A fascinating oddity in the list of potential alternative power sources is the microbial fuel cell, in which the chemical reactions of micro-organisms digesting their food are harnessed to harvest electrons and thus generate electrical current. We’d like to know more, so [Williamolyolson]’s soil microbial fuel cell is a particularly interesting glimpse into this field.
In this type of cell, an anode is placed at the bottom of a container of anaerobic wet soil medium laced with biomass to provide a food source for the bacteria, and a cathode is placed on the top of the medium exposed to air. The cell in this project appears to be a plastic coffee tub, and the electrodes are copper pan scourers. Unlike a chemical battery they do not need to be different materials and they themselves are not part of the chemistry of the cell, instead, they serve to collect and return the electrons to the cell.
The project logs detail a series of time-series measurements and experiments with placement of the cathode.

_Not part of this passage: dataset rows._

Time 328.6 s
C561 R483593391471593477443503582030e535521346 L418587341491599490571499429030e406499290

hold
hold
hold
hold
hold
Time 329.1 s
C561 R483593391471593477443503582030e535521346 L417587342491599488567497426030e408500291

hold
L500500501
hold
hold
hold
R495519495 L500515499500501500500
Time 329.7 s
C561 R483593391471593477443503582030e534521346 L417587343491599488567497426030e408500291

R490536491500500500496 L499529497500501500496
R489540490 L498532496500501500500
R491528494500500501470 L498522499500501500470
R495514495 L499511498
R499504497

Yield seems to be in the region of 200mV at about 1mA, though peaks as high as 400mV have been seen. It’s clear that this is not a cell that will replace your grid hook-up any time soon, but it still retains a lot of possibilities for use in micropower applications. There has been plenty of work in the field of micropower harvesting using other sources such as small solar cells, and this has the advantage of microbe-laden dirt being ubiquitous and free.

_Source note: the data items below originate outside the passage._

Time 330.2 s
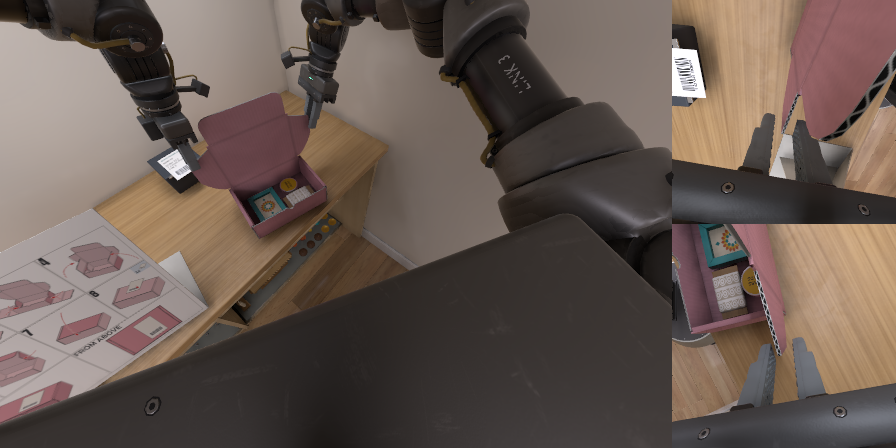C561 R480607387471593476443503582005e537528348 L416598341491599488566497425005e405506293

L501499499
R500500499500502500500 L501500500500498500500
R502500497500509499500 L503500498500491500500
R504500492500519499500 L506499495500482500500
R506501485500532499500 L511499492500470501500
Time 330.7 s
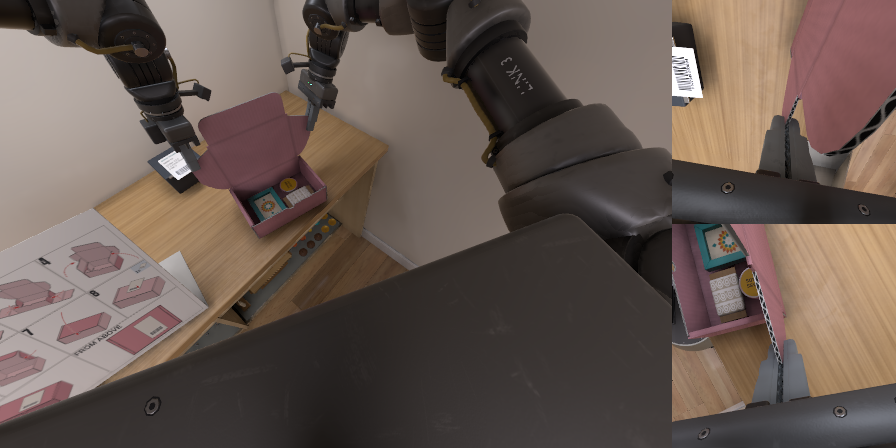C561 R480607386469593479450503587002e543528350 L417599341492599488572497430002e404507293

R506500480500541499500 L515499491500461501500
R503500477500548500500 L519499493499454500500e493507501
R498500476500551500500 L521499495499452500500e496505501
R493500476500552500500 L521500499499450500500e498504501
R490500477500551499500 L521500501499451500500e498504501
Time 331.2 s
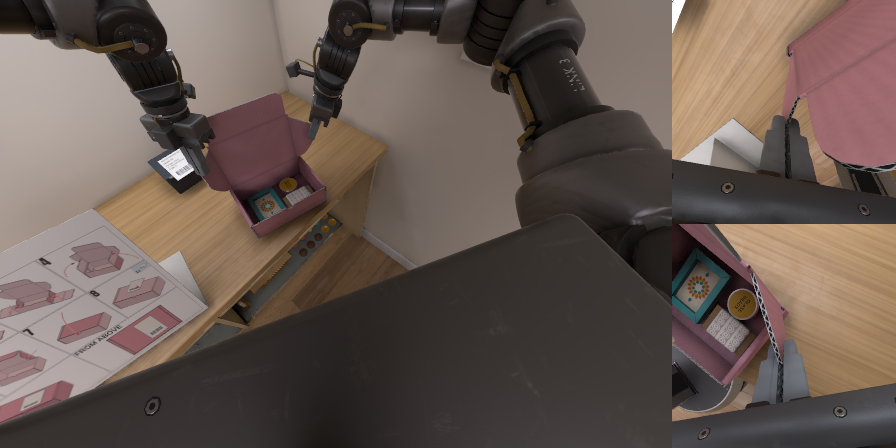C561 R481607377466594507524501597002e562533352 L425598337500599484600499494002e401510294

A couple of previous MFCs we’ve brought you include this multi-cell design said to be capable of charging a phone, and this cell that also supports a fish.
I wonder if you could use this to measure the health of your microorganism or bacterium. For example in a septic tank you can see if the wife has stuck too much detergent in the washing machine and whether you need to assist in order to return the culture back to maximum performance.

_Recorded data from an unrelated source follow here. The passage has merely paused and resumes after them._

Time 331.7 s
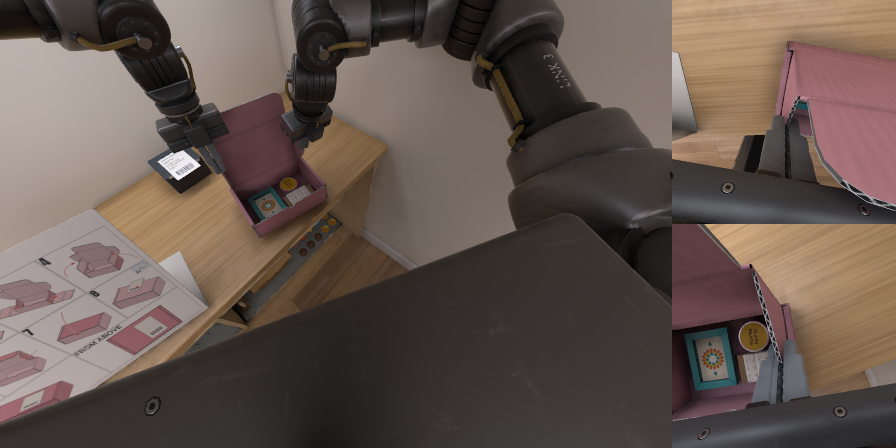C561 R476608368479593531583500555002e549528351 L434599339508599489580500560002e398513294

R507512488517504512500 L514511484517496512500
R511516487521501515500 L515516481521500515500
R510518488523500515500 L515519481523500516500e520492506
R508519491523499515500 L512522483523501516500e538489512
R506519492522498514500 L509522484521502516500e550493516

You really shouldn’t be draining your wash water into a septic tank. That greywater is perfect for a garden if you have the space.
Well the example would not be much good if you had no reason to monitor the health would it. :)
Unfortunately, depending on where you live you may not be allowed to drain your greywater into the ground. Around here, we have to drain it into the septic system. We use anything labeled or found to be septic safe(r) in regards to maintaining septic tank health. It sucks, but it was code when it was installed.
Hmm, pretty much doubt it unless its highly concentrated destroying basic amino acids – though detergent can definitely change the bacterial mix as does anything you add due to constant activity of shifting equilibria with so many permutations There are about 10million species of bacteria with huge variations in adaptations, some could well convert or exploit detergents as their food or some form of cofactor type biochem to absorb foods etc. I also understand bacteria is the highest mass lifeform on the planet, they are everywhere weighing more than all other life combined. Eg in, on and all around us all the time without respite, worth noting our natural dependency on them for digestion.
FWIW. It’s estimated some 100 or so new species of bacteria are discovered each few weeks or so with some of these previously under the radar whilst some are mutations of earlier species. Adaptations could well be a great area of study in respect of this hackaday post for electrical power as bacteria are fast growing with comparative ease of applying forced adaptations of many types Eg bacteria have been discovered surviving and consuming food in the radioactive pools of nuclear reactors with the suggestion they exploit uranium much like some bacteria exploit iron to catalyse foods for consumption and procreation…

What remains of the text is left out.